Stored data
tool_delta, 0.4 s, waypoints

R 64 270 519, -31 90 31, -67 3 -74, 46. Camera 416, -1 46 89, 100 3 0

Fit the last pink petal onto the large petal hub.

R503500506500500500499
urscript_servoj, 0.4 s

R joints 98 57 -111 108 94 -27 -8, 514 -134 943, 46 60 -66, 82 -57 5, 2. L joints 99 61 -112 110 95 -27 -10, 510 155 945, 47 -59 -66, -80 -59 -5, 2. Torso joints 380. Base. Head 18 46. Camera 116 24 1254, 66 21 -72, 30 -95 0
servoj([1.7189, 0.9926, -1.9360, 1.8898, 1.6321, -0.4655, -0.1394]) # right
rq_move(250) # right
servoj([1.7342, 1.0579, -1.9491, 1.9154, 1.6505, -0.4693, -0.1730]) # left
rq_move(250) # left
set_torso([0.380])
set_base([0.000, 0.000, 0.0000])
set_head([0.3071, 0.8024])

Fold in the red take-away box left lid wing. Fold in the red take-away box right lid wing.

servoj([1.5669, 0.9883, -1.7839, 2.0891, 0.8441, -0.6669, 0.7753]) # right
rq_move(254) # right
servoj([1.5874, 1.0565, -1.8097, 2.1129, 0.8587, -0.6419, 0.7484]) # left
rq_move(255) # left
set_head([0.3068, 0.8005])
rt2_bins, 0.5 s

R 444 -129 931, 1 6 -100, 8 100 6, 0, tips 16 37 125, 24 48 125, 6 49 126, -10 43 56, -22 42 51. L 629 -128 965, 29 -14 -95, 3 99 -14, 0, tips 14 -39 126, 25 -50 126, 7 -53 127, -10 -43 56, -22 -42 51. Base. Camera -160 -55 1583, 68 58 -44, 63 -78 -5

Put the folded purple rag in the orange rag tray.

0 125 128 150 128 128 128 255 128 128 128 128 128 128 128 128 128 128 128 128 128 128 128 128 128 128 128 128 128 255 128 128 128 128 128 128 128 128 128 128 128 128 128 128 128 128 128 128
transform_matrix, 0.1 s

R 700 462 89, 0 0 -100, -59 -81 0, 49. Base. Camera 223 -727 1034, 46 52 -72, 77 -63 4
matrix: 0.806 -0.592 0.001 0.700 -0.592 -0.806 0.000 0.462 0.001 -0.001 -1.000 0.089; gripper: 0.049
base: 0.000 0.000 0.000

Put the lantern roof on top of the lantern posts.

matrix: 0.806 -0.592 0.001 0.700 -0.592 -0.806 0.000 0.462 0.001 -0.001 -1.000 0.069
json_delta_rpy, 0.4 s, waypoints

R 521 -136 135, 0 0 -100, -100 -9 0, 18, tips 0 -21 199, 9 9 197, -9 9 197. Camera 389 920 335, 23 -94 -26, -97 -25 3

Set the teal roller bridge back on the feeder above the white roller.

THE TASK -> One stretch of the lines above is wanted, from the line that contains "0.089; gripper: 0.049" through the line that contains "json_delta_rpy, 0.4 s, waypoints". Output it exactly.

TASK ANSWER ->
matrix: 0.806 -0.592 0.001 0.700 -0.592 -0.806 0.000 0.462 0.001 -0.001 -1.000 0.089; gripper: 0.049
base: 0.000 0.000 0.000

Put the lantern roof on top of the lantern posts.

matrix: 0.806 -0.592 0.001 0.700 -0.592 -0.806 0.000 0.462 0.001 -0.001 -1.000 0.069
json_delta_rpy, 0.4 s, waypoints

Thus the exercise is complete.